HOŞ GÖRMÜYORSAN LOŞ BİR YAŞAM SÜRÜYORSUNDUR.
Ne kadar dağınık bir yazı oldu.Ordan burdan.O kadar uzun bir yazı var ki beynimin kıvrımlarında gezinen oraya kayıtlı buraya kayıtsız.Kafamın içi bebek bulamacı.Vıcık vıcık.Oradaki harflerden yakaladığım temel kavramlar..
BİRLİK OLMAK.YARGILAMAMAK.YADIRGAMAMAK.SAMİMİYET.SAHİCİLİK.İYİ NİYET.VE ERDEMLER...

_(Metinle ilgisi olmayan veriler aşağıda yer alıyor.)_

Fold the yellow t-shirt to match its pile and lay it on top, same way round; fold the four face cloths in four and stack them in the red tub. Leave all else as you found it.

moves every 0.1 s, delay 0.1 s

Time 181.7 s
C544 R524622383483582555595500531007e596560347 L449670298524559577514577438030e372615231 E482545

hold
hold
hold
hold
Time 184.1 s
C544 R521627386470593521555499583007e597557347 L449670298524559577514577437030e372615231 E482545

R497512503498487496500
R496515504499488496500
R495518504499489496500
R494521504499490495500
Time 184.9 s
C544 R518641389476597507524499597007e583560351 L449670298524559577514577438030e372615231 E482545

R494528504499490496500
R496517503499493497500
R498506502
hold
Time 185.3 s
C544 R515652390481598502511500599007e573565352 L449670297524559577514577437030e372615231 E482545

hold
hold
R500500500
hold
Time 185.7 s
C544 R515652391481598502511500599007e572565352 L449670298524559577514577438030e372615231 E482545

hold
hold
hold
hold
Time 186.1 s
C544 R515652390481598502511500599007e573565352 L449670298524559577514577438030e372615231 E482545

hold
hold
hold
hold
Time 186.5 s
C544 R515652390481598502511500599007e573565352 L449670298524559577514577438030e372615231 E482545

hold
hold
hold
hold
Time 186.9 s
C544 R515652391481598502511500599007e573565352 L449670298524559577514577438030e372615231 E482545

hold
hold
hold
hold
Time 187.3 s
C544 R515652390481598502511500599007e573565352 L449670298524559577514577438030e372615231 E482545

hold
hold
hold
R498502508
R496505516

Eğitim sistemine matematik,fen,sosyal...den önce bencilliği öldüren,erdemleri güçlendiren hoşgörüyü aşılayan dersler konulmalı sanki.Yoksa bu çocuklar bu kavramları kaybedecek..Kimisi çılgın bir yarışın içinde,kimisi boşluğun içinde yitip gidecek..Yeni nesillerin kurduğu bir dünya ürkütücü bilimkurgu filmlerine mi benzeyecek.Öyle mekanik,öyle duygusuz,öyle hep banacı.